Anche se il titolo sembra esibire una materialità provocatoria e aggressiva (ricorda a prima vista il Macello di Ivano Ferrari, su Poetarum Silva antologizzato qui), la poesia di Guarneri va poi in direzione opposta, produce il rovescio utopico di quella materialità, la sua contraddizione senza peso (mentre in Ferrari il sogno di un’alternativa nasceva solo dopo uno sprofondamento nell’olocausto animale). Le quattro sezioni in cui è diviso Carnaggio (Aracne editrice, 2015) fanno infatti riferimento a un altrove che potrebbe o avrebbe potuto essere liberatorio, declinando l’oltre in senso geografico (“Oltremare”), religioso (“Oltre”), mostrandolo come possibilità negata e confinata nella follia (“Non più oltre”), come atteggiamento eccessivo, anomico (“Oltremodo”), e spesso tutte queste cose insieme.

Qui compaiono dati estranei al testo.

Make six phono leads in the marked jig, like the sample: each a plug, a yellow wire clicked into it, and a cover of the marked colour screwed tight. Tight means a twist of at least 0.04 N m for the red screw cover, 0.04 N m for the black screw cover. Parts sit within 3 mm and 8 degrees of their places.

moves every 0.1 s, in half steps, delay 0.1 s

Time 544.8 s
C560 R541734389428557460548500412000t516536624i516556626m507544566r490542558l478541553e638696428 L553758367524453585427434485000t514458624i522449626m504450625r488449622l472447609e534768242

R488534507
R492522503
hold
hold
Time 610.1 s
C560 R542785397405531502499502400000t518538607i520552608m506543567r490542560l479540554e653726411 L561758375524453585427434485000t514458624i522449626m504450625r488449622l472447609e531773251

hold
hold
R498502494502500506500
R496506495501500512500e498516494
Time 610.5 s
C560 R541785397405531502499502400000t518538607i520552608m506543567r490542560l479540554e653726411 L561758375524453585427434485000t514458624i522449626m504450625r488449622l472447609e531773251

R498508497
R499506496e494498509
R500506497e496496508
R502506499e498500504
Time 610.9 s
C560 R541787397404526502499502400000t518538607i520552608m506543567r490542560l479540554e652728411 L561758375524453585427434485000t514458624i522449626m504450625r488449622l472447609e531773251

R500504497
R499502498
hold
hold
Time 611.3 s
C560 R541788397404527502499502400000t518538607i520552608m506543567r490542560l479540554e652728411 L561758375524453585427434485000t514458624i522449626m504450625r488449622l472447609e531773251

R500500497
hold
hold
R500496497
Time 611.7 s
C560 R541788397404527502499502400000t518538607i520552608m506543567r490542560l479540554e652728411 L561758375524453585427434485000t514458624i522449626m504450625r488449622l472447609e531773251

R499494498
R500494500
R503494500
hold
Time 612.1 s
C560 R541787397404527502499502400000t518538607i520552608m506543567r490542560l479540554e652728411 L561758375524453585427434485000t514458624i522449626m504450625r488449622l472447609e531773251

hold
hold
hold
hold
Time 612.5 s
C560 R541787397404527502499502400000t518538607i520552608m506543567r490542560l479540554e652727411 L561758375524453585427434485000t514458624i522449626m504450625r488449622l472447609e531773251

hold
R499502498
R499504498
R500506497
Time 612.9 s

La voglia di superamento resta però irrisolta, trattenuta da una sorta di attaccamento ambiguo e rancoroso a un luogo, a una condizione (“Sul marcio/ sono condannate a germogliare/ le nostre spighe”, Mediterraneo, p. 19). Quando parla della Sicilia, l’autore non lesina clichés di ogni tipo, agitandoli con quella stessa spinta a inoltrarsi che attraversa l’intero libro, e al tempo stesso condannandoli all’immutabilità: il vento che arriva da lontano non si fa riconoscere, lascia la nostalgia di un nome (Non era, p. 68, mentre un altro poeta siciliano, Lucio Piccolo, aveva dato allo scirocco pienezza barocca, presenza concreta nel mondo); Cariddi sullo stretto aspetta sempre il miracolo, la caduta di un angelo (p. 31); il tonno che muore, “timida saetta lucida”, ricorda l’anguilla montaliana, ma la sua ostinazione alla vita è sterile, “boccheggia/ e pare cantare” (Rais, p. 27); nella bellissima Oltremare (p. 28), “il bosco/ ha profondità di specchio/ foglie di vernice/ fichi d’india di smalto”: non si scappa dal teatro dei pupi. Proprio l’immagine del pupo e delle sue declinazioni (paladino, Guerrino, ma anche “Paoli incappucciati”, e perfino Giufà) è funzionale a un immaginario neo-barocco e bufaliniano (Gesualdo Bufalino resta il modello poetico più influente in quest’opera) del travestimento e della finzione, della vita recitata. Diventa quindi la metafora perfetta per uno stato di turbata immobilità, di eroismo incatenato, del quale però non possiamo non percepire anche l’aspetto farsesco.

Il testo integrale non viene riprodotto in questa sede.